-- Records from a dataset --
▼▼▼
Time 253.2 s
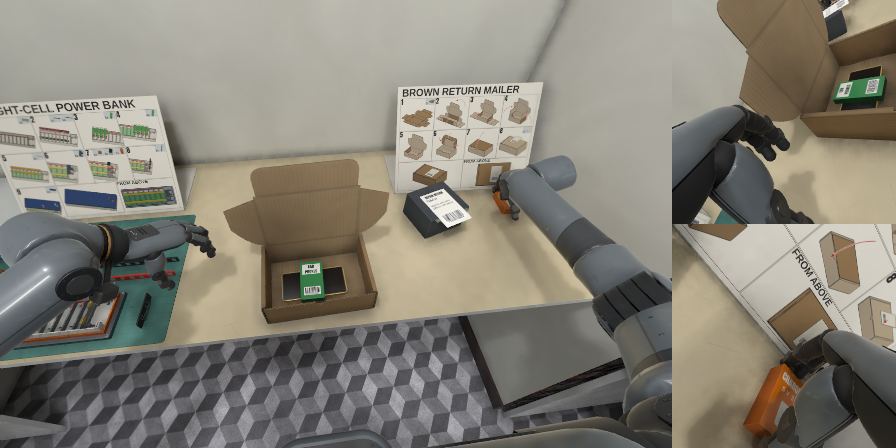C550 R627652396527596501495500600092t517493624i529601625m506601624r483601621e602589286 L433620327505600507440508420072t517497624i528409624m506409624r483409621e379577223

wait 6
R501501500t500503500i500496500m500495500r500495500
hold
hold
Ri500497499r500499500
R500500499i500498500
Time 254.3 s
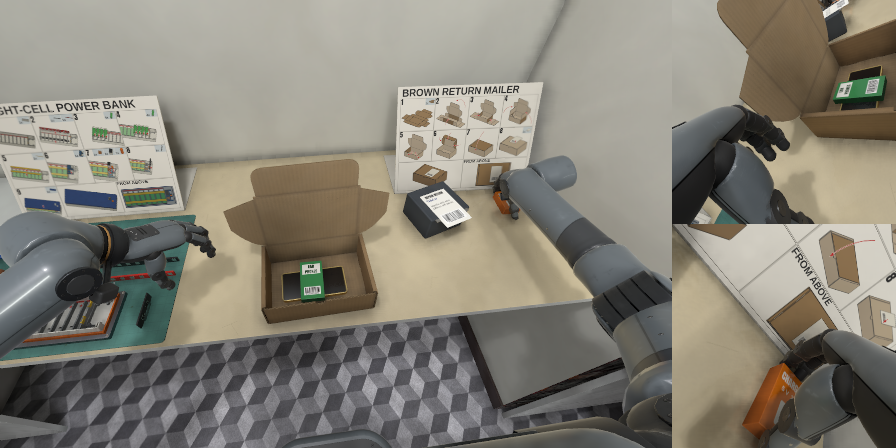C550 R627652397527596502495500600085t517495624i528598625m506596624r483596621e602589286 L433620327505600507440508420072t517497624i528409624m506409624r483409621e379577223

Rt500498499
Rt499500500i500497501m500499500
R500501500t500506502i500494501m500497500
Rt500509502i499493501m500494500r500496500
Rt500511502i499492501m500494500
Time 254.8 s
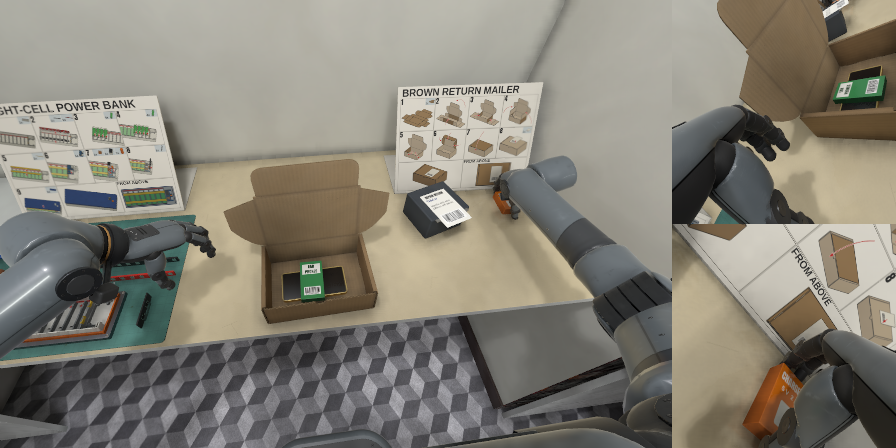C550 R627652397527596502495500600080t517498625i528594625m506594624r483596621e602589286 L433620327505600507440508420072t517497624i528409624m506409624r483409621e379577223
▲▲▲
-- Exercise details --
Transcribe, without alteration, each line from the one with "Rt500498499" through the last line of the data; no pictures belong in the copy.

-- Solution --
Rt500498499
Rt499500500i500497501m500499500
R500501500t500506502i500494501m500497500
Rt500509502i499493501m500494500r500496500
Rt500511502i499492501m500494500
Time 254.8 s
C550 R627652397527596502495500600080t517498625i528594625m506594624r483596621e602589286 L433620327505600507440508420072t517497624i528409624m506409624r483409621e379577223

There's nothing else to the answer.